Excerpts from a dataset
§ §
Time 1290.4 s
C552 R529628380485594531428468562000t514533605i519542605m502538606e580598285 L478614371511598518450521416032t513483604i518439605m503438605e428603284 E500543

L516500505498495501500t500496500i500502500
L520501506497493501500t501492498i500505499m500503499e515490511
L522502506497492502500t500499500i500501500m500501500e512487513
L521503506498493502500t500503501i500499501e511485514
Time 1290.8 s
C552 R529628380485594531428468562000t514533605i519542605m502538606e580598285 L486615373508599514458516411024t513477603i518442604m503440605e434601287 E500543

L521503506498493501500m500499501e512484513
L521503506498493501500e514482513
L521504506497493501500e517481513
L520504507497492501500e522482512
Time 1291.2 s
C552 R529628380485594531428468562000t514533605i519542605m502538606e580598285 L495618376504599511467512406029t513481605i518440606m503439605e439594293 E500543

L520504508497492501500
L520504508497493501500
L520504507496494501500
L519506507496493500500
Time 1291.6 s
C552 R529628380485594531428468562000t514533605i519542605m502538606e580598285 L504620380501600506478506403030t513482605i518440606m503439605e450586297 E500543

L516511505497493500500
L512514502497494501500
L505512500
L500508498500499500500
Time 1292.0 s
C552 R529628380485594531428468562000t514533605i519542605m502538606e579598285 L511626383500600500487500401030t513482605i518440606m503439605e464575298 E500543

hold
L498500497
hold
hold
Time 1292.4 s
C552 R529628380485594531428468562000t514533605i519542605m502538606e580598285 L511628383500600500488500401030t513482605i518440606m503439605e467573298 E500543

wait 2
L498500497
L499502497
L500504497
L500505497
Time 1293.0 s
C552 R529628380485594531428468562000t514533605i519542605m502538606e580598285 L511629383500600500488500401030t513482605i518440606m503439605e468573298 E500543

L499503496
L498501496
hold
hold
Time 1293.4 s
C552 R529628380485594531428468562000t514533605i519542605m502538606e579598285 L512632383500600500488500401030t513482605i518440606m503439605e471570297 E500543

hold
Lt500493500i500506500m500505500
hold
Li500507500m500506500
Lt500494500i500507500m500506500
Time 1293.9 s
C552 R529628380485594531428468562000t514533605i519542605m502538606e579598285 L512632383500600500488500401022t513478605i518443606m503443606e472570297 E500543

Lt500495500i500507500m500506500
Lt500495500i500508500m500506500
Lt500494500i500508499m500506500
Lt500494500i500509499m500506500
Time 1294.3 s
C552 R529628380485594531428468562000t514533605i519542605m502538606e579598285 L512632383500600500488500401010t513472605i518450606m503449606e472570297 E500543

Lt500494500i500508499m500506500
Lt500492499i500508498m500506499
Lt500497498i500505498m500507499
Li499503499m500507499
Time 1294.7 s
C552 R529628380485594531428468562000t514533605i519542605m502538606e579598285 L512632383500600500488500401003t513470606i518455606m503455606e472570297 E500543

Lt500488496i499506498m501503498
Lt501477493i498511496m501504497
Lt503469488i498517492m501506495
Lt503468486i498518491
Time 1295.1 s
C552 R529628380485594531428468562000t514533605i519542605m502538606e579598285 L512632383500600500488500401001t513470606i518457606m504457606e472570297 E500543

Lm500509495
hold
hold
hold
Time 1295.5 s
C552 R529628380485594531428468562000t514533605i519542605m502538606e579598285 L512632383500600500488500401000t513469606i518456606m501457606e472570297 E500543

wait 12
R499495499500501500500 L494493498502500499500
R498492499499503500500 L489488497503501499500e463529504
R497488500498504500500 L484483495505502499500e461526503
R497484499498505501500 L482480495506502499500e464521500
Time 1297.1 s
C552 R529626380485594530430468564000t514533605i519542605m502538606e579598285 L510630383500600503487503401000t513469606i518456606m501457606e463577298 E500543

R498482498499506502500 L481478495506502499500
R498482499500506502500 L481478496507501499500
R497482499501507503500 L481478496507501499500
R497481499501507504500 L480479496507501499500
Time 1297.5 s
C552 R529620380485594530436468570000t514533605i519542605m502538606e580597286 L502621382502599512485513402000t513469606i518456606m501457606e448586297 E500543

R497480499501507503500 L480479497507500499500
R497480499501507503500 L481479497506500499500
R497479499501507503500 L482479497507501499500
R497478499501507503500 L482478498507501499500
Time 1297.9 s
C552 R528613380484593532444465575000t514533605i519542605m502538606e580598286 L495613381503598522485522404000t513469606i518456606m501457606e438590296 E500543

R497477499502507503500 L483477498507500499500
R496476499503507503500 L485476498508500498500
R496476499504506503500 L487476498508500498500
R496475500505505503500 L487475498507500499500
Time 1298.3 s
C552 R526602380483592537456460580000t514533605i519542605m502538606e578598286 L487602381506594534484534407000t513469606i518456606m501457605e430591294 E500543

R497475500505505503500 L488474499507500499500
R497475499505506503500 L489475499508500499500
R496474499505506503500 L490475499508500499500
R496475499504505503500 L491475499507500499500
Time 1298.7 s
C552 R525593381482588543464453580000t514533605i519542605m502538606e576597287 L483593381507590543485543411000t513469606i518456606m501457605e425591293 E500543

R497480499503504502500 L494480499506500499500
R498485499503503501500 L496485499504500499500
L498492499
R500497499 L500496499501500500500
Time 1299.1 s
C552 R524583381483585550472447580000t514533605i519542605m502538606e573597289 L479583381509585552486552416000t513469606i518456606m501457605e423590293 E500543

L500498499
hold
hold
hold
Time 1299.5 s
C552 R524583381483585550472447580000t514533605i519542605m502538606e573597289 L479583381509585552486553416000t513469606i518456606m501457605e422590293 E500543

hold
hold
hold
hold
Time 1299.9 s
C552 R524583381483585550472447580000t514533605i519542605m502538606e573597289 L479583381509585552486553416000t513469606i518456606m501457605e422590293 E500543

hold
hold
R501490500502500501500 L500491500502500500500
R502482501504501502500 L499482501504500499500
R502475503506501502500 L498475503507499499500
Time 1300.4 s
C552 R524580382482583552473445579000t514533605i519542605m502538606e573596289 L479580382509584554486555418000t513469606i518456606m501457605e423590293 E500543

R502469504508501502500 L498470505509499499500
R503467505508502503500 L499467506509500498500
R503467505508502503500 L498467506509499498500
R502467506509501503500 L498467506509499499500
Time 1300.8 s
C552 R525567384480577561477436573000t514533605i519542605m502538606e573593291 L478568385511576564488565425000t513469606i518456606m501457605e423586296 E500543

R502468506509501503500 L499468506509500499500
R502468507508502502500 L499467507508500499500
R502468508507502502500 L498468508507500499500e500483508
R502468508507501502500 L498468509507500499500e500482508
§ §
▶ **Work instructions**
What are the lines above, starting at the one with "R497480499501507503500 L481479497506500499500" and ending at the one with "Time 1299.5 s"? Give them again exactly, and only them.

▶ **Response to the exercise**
R497480499501507503500 L481479497506500499500
R497479499501507503500 L482479497507501499500
R497478499501507503500 L482478498507501499500
Time 1297.9 s
C552 R528613380484593532444465575000t514533605i519542605m502538606e580598286 L495613381503598522485522404000t513469606i518456606m501457606e438590296 E500543

R497477499502507503500 L483477498507500499500
R496476499503507503500 L485476498508500498500
R496476499504506503500 L487476498508500498500
R496475500505505503500 L487475498507500499500
Time 1298.3 s
C552 R526602380483592537456460580000t514533605i519542605m502538606e578598286 L487602381506594534484534407000t513469606i518456606m501457605e430591294 E500543

R497475500505505503500 L488474499507500499500
R497475499505506503500 L489475499508500499500
R496474499505506503500 L490475499508500499500
R496475499504505503500 L491475499507500499500
Time 1298.7 s
C552 R525593381482588543464453580000t514533605i519542605m502538606e576597287 L483593381507590543485543411000t513469606i518456606m501457605e425591293 E500543

R497480499503504502500 L494480499506500499500
R498485499503503501500 L496485499504500499500
L498492499
R500497499 L500496499501500500500
Time 1299.1 s
C552 R524583381483585550472447580000t514533605i519542605m502538606e573597289 L479583381509585552486552416000t513469606i518456606m501457605e423590293 E500543

L500498499
hold
hold
hold
Time 1299.5 s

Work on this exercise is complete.